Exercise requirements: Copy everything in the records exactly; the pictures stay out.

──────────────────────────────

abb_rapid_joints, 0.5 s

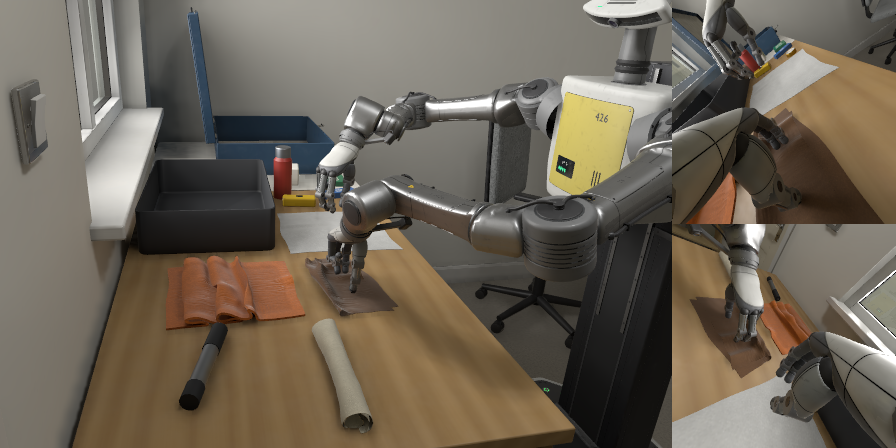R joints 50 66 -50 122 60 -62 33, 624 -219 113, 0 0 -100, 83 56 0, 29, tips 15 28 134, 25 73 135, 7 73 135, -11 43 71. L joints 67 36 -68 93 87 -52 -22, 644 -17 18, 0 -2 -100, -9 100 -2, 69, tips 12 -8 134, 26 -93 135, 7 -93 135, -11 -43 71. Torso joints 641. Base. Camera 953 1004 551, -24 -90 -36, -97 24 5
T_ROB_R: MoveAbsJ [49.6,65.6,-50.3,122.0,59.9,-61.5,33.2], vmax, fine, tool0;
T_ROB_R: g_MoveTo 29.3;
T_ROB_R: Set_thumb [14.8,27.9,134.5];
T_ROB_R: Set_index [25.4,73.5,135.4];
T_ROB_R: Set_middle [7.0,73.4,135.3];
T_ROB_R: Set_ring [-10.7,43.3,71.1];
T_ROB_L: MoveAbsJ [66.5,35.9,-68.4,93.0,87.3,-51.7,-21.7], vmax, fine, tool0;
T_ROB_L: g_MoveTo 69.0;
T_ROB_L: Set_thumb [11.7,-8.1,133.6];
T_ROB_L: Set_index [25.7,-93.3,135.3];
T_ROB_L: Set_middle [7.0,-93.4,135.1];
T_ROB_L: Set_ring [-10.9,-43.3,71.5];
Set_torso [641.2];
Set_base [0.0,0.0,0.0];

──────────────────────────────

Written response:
abb_rapid_joints, 0.5 s

R joints 50 66 -50 122 60 -62 33, 624 -219 113, 0 0 -100, 83 56 0, 29, tips 15 28 134, 25 73 135, 7 73 135, -11 43 71. L joints 67 36 -68 93 87 -52 -22, 644 -17 18, 0 -2 -100, -9 100 -2, 69, tips 12 -8 134, 26 -93 135, 7 -93 135, -11 -43 71. Torso joints 641. Base. Camera 953 1004 551, -24 -90 -36, -97 24 5
T_ROB_R: MoveAbsJ [49.6,65.6,-50.3,122.0,59.9,-61.5,33.2], vmax, fine, tool0;
T_ROB_R: g_MoveTo 29.3;
T_ROB_R: Set_thumb [14.8,27.9,134.5];
T_ROB_R: Set_index [25.4,73.5,135.4];
T_ROB_R: Set_middle [7.0,73.4,135.3];
T_ROB_R: Set_ring [-10.7,43.3,71.1];
T_ROB_L: MoveAbsJ [66.5,35.9,-68.4,93.0,87.3,-51.7,-21.7], vmax, fine, tool0;
T_ROB_L: g_MoveTo 69.0;
T_ROB_L: Set_thumb [11.7,-8.1,133.6];
T_ROB_L: Set_index [25.7,-93.3,135.3];
T_ROB_L: Set_middle [7.0,-93.4,135.1];
T_ROB_L: Set_ring [-10.9,-43.3,71.5];
Set_torso [641.2];
Set_base [0.0,0.0,0.0];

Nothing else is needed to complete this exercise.